Adaptive Strategies for hp-FEM in Elastoplasticity

Dipl.-Ing. Peter Gruber

April 21, 2009, 1:45 p.m. HS 14

This work is concerned with the numerical solution of variational problems in elastoplasticity. Since the whole class of all possible elastoplastic problems is too large for a common treatment, we restrict ourselves to the investigation of problems which are quasi-static, and where strain and displacement are related linearly. Further, the homogeneous and isotropic material should obey the Prandtl-Reuß flow and a linear hardening principle. After an implicit Euler discretization in time, it is possible to derive a one-time step minimization problem, which can be solved by a Newton-like method.

Each iteration step represents a linear boundary value problem, which has to be discretized in space and approximately solved on the computer.

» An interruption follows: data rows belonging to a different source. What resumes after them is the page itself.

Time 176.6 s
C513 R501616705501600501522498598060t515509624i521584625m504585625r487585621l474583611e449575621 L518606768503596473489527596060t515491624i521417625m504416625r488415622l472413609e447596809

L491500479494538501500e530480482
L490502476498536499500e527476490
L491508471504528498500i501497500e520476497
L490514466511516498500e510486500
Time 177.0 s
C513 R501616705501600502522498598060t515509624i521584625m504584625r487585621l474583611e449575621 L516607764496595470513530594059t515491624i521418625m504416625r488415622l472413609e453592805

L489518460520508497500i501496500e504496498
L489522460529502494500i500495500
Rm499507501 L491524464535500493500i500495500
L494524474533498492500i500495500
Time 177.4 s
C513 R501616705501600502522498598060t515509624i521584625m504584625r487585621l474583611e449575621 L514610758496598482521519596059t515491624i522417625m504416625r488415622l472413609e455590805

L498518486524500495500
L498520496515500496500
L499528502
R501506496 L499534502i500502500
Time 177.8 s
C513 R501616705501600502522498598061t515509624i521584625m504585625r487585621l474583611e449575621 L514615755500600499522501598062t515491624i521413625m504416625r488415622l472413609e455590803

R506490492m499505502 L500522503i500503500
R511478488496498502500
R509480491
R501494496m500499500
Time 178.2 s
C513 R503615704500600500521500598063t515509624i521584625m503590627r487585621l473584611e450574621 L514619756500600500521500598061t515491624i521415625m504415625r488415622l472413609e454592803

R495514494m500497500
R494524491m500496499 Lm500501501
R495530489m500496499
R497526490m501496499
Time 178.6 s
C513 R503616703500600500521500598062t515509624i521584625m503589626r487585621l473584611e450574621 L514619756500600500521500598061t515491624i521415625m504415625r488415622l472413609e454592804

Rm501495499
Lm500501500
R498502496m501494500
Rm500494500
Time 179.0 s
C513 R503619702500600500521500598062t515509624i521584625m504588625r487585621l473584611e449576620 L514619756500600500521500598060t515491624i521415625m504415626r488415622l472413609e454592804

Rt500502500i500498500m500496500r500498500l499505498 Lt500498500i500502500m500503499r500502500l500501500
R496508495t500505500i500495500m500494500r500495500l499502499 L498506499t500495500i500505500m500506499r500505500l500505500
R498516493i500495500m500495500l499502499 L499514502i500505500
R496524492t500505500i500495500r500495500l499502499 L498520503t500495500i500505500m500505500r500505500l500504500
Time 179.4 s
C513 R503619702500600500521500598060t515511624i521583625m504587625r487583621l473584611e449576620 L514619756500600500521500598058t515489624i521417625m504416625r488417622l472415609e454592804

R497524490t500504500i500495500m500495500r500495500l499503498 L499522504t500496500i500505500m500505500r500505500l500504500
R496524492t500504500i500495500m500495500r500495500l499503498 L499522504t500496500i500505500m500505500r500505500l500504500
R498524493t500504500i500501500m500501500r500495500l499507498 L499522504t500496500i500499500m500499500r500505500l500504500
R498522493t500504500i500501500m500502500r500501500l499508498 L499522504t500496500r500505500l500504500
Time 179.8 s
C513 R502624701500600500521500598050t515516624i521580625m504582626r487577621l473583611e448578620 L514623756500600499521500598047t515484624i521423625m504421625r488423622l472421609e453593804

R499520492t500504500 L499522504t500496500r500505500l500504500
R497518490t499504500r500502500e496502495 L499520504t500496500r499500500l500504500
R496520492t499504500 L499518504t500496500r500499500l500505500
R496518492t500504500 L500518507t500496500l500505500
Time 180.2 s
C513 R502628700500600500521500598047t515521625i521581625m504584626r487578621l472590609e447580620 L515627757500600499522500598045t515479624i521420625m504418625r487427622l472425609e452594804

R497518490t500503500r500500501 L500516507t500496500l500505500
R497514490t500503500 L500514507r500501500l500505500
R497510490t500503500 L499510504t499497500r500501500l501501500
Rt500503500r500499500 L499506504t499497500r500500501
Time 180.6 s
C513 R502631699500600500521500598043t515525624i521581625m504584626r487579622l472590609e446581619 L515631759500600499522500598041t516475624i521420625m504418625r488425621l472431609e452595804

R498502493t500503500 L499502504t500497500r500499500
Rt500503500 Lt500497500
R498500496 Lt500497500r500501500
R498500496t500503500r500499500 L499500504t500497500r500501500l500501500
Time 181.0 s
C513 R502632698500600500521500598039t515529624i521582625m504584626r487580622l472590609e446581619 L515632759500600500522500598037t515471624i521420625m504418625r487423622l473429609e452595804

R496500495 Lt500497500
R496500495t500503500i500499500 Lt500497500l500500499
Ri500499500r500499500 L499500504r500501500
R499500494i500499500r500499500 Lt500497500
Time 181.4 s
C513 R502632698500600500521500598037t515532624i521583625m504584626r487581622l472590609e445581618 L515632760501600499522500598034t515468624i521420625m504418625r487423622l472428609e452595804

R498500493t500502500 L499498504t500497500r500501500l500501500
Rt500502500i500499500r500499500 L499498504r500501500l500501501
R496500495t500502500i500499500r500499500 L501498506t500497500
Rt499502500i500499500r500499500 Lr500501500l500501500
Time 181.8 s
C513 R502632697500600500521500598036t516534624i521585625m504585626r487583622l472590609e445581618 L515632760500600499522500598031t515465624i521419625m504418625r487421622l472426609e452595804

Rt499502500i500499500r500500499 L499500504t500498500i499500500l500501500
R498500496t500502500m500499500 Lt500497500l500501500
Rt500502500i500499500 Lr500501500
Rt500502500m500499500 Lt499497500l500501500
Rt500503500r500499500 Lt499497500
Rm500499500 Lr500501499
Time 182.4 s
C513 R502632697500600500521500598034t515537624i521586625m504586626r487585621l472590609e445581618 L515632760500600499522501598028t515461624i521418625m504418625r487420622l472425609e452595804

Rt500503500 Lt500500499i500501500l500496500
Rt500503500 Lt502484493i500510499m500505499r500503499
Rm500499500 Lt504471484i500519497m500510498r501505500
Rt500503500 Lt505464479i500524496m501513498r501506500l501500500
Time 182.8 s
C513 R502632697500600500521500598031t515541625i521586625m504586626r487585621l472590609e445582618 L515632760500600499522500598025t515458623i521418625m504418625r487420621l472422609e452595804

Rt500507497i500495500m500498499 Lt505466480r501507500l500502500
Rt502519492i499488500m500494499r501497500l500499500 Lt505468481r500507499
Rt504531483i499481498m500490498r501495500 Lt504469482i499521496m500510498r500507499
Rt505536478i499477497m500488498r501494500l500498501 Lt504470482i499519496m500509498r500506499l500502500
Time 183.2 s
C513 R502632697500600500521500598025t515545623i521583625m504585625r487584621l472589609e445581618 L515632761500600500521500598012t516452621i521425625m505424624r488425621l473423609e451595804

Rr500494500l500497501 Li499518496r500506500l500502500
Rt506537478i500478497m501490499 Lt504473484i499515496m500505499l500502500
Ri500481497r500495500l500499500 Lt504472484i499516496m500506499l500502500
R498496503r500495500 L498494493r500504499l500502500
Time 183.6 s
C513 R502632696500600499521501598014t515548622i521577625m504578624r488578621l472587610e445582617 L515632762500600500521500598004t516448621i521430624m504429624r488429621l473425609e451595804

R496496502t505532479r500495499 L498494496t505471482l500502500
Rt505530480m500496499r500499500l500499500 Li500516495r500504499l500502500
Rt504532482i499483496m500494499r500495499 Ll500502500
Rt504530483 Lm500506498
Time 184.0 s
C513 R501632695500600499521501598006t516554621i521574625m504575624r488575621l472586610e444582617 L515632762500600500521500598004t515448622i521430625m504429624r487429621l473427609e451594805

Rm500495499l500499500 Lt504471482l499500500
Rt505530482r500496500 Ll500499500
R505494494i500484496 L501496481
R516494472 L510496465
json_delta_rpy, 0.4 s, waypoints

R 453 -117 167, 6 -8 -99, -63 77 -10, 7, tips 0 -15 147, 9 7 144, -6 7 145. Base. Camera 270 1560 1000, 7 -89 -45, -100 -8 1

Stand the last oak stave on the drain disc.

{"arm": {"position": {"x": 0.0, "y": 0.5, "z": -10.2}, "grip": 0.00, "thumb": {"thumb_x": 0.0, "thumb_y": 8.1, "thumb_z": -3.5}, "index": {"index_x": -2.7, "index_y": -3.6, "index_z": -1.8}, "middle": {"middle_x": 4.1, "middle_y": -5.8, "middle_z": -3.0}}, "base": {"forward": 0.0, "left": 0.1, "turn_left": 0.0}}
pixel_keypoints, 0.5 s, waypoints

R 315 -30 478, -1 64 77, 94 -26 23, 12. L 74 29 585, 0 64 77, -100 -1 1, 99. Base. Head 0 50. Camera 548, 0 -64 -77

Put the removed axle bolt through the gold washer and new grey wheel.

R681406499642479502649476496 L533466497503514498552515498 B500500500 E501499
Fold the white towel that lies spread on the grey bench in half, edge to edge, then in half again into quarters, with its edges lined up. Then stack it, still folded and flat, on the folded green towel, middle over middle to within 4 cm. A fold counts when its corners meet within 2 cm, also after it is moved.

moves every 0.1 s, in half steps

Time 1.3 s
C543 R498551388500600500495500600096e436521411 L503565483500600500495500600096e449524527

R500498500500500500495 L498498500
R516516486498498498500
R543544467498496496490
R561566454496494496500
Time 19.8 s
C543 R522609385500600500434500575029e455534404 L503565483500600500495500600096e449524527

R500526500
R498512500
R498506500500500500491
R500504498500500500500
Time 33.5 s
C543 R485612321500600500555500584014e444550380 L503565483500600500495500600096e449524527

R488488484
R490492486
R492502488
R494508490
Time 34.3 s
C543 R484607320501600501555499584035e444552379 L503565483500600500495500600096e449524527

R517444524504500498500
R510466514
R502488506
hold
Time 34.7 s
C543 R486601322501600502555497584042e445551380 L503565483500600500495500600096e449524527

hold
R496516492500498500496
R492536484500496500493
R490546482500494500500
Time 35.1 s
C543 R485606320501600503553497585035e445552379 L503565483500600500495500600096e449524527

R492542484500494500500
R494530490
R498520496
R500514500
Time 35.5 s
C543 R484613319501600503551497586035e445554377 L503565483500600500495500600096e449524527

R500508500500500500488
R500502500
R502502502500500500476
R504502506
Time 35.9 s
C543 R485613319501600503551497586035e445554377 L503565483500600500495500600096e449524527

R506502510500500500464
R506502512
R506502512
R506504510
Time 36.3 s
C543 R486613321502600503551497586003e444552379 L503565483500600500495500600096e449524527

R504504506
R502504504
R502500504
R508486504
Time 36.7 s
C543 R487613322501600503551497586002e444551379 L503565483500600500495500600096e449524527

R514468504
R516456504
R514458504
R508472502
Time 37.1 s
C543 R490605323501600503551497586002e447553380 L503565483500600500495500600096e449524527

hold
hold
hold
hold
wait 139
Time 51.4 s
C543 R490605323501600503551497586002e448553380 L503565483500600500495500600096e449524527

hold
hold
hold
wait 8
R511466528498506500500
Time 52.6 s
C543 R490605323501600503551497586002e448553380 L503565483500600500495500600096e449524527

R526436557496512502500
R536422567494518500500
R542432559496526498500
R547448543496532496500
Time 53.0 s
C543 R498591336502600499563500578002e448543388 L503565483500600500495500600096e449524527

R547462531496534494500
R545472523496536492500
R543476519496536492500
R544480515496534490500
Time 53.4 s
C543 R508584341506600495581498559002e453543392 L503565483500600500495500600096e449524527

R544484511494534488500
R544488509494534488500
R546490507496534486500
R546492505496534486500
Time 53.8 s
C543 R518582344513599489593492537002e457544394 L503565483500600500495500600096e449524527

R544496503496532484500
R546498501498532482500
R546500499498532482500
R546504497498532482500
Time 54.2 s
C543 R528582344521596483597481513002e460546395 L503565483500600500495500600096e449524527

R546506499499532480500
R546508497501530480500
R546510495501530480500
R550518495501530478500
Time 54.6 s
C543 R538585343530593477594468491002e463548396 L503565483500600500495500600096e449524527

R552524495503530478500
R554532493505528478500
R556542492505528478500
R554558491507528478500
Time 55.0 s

Due to regularity reasons, the application of a Finite Element Method (FEM) of low and high order ($hp$-FEM) looks promising. Roughly speaking, low order FEM is used in regions of the domain where the solution is expected to have low regularity (plastic zones), while the use of high order FEM speeds up the convergence of the approximate solution in regions where the solution has high regularity (elastic zones).

We discuss a several different $hp$-adaptive Strategies, particularly a technique is applied, where the regularity of the solution is estimated by analyzing the expansion of the Finite Element solution with
respect to an $L_2$-orthogonal polynomial basis. Also the application of a Boundary Concentrated FEM to elastoplastic problems is discussed and numerically tested.